Israel-Palestine war: Woman taking shelter in UN school killed by Israeli air strike
Om Ahmed Jendiya was in the toilet of Tal al-Hawa School in Gaza on Wednesday, 8 November, when shrapnel from an Israeli missile penetrated her chest and immediately killed her.
She and her four children left their home on 11 October, believing that a UN school would be the "safest place in Gaza" during the Israeli invasion that has killed at least 11,000 Palestinian civilians since hostilities with Hamas began on 7 October.
"Women and men usually stand in queues outside the toilet to use it. Om Ahmed had just entered it after around 10 days of not being able to take a shower. Once she entered, insane Israeli bombing started," Kamel Ubaid, a displaced 31-year-old man, told Middle East Eye.
"We were in the playground and started rushing to the classrooms to take shelter. Shrapnel was falling on us like showers, and the bombing was intense and lasted for several minutes non-stop. While we were running, a young man was injured by shrapnel in the back, and we suddenly heard women screaming near the toilets."
Ubaid and a number of other men returned to the toilets to see what was going on.
"A large crowd of women were outside the hospital, and suddenly one woman got out of the bathroom, struggling to carry [Jendiya]. The scene was horrible. I could not describe it using any words. Both Om Ahmed and the woman carrying her were covered in blood. Her wound was horrific and her flesh was out," Ubaid said.
In the around 360 sqkm Gaza Strip, dozens of Unrwa schools are located in densely populated neighbourhoods, surrounded by residential buildings and healthcare facilities.
According to the UN agency, at least 100 of its employees have already been killed.
With no phone signal available due to the blackout imposed on Gaza since the beginning of Israel's military onslaught, displaced people at the school could not call an ambulance.
In the first week of the attack that began on 7 October, Israeli fighter jets bombed the headquarters of the two main telecommunication companies as well as their infrastructure across Gaza.
Since then, residents have been facing partial blackouts, struggling to make phone calls, send text messages, or access the internet.
But on 27 October, Israel cut all communication networks across the blockaded enclave, leaving the more than 2.3 million residents in a complete blackout, unable to communicate with each other or call civil defence services or ambulances.
Although the networks were partially back around 36 hours later, the complete blackout has been imposed again several times for multiple hours ever since.
"We tried to call an ambulance several times. Although the Red Crescent headquarters is only a few metres away from the school, we could not reach out to them.
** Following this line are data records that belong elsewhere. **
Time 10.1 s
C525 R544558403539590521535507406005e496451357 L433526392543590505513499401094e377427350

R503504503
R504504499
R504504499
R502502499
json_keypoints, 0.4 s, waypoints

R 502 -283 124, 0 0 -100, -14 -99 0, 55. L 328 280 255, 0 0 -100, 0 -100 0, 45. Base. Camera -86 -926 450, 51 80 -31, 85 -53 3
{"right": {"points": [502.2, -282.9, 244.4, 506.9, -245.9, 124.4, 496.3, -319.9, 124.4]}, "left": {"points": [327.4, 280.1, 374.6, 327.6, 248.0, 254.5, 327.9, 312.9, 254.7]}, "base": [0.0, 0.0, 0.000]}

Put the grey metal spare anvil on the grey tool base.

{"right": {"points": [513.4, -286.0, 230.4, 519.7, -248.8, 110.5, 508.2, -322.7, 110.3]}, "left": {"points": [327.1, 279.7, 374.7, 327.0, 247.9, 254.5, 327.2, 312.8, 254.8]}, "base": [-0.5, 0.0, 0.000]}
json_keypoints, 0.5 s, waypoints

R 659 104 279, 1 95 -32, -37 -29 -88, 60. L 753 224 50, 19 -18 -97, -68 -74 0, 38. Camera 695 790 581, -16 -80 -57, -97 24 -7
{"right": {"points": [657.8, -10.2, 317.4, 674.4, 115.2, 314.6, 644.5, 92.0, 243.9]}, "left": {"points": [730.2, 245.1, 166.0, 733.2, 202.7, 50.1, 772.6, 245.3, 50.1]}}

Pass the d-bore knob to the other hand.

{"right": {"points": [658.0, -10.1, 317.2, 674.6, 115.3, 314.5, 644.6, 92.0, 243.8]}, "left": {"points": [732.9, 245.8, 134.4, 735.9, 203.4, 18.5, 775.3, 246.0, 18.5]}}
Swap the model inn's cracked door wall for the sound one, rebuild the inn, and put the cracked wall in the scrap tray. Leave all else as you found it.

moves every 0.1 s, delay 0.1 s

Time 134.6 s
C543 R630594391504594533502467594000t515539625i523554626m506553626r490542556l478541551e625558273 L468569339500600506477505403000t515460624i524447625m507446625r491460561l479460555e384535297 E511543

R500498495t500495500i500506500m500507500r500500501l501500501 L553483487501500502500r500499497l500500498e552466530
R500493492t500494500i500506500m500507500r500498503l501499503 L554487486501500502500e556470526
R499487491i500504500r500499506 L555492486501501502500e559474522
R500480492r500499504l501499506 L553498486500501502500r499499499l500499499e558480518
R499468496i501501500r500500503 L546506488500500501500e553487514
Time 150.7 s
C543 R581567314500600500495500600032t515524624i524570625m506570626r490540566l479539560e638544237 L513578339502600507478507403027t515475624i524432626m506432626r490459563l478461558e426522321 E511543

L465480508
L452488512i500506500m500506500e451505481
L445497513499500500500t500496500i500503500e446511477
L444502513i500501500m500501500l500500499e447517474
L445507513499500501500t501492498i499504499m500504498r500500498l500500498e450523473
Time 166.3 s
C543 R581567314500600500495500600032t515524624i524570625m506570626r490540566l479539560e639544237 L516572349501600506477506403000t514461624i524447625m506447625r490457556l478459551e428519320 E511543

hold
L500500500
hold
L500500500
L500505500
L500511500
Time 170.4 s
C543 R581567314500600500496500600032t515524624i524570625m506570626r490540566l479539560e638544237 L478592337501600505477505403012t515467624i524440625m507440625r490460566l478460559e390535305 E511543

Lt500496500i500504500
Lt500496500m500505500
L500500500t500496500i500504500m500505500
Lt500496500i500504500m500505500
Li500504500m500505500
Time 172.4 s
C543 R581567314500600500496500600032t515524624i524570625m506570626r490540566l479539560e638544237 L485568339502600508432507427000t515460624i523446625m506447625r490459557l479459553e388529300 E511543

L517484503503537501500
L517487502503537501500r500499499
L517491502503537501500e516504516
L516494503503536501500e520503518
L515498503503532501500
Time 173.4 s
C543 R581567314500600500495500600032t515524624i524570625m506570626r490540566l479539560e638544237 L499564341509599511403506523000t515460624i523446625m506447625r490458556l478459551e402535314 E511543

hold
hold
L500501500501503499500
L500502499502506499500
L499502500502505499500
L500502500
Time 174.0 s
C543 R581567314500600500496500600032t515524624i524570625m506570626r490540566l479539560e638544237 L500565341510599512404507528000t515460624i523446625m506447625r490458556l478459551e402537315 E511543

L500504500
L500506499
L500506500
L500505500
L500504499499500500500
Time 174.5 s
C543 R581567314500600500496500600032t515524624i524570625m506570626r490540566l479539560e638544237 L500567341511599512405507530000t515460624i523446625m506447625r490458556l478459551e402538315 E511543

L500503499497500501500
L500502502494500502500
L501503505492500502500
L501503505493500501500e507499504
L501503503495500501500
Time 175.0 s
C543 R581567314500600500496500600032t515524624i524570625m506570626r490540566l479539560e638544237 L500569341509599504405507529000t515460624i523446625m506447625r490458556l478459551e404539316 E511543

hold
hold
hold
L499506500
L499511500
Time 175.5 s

So her brothers and cousins carried her to the al-Quds hospital [around 200 metres away]," Ubaid said.
But Jendiya was already dead by the time she reached the hospital.
Medics at the hospital wrapped her body in a shroud and put it in a large bag before they transferred it to al-Shifa hospital, Ubaid said.
Her relatives could not go with them to continue the last procedures and attend her burial as the bombing was still continuing. The medics refused to take them for fear that the ambulance would be hit by an air strike or an artillery shell, as happened in other incidents, he said.
"Her children could not go with them to al-Quds hospital. They left them here in the school. Today, after their mother was killed, everyone is trying to take care of them. They are still very young. The oldest is only around 11 years old."
Hospitals under attack
As of Friday, at least 35 ambulances had been destroyed, 198 healthcare professionals killed, and 135 hospitals and medical facilities targeted in Israel's bombardment of the strip, according to the Palestinian Ministry of Health in Gaza.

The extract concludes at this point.